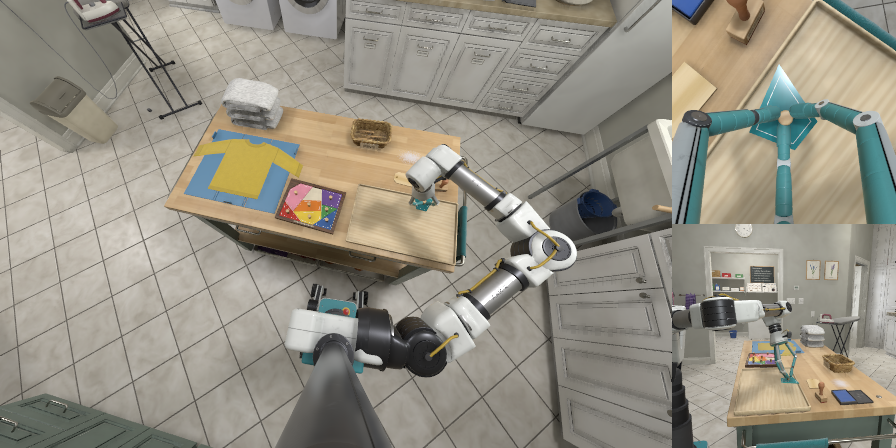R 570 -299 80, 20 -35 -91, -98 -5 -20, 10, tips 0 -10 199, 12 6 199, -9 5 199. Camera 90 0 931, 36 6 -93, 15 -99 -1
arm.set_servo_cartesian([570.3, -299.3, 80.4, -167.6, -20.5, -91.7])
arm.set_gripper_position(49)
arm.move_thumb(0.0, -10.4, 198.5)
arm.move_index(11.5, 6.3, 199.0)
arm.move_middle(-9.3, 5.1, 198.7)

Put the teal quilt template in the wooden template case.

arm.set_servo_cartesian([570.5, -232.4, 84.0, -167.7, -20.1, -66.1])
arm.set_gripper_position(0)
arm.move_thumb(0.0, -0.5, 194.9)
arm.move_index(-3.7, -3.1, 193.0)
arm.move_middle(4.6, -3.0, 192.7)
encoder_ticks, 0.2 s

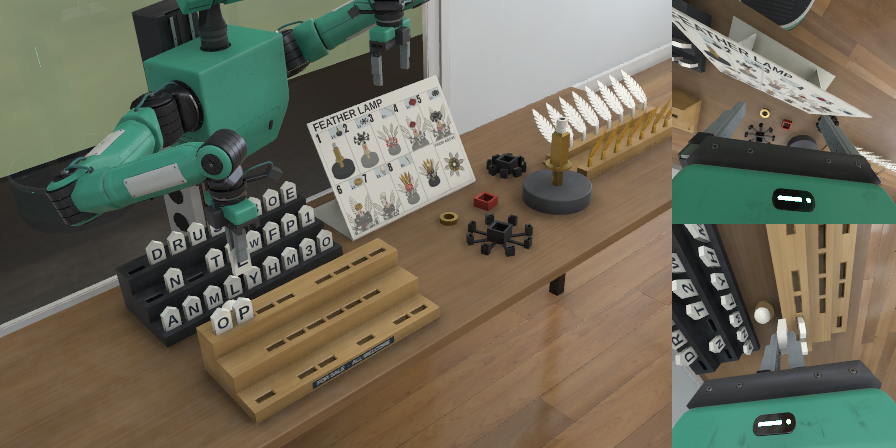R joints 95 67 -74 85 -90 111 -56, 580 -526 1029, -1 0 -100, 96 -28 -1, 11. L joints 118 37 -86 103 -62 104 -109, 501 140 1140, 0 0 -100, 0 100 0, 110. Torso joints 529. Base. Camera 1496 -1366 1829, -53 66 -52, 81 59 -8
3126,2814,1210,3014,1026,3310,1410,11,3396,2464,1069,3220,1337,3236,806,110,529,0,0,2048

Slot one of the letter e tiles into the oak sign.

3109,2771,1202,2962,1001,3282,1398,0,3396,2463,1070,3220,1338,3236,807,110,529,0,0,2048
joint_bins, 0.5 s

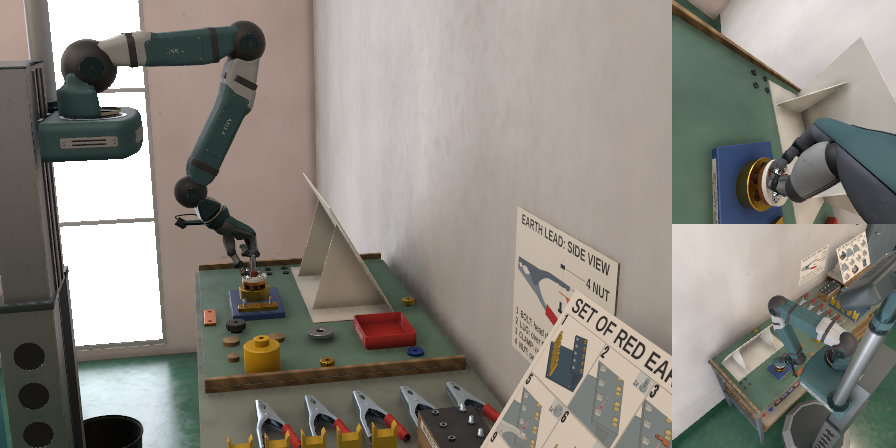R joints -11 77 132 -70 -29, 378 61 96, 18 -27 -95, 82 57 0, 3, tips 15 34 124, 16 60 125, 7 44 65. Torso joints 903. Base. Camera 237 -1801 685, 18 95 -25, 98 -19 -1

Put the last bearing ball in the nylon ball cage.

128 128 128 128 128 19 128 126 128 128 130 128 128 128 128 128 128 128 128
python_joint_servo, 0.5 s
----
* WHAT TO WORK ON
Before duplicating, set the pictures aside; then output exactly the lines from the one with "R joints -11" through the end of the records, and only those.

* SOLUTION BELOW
R joints -11 77 132 -70 -29, 378 61 96, 18 -27 -95, 82 57 0, 3, tips 15 34 124, 16 60 125, 7 44 65. Torso joints 903. Base. Camera 237 -1801 685, 18 95 -25, 98 -19 -1

Put the last bearing ball in the nylon ball cage.

128 128 128 128 128 19 128 126 128 128 130 128 128 128 128 128 128 128 128
python_joint_servo, 0.5 s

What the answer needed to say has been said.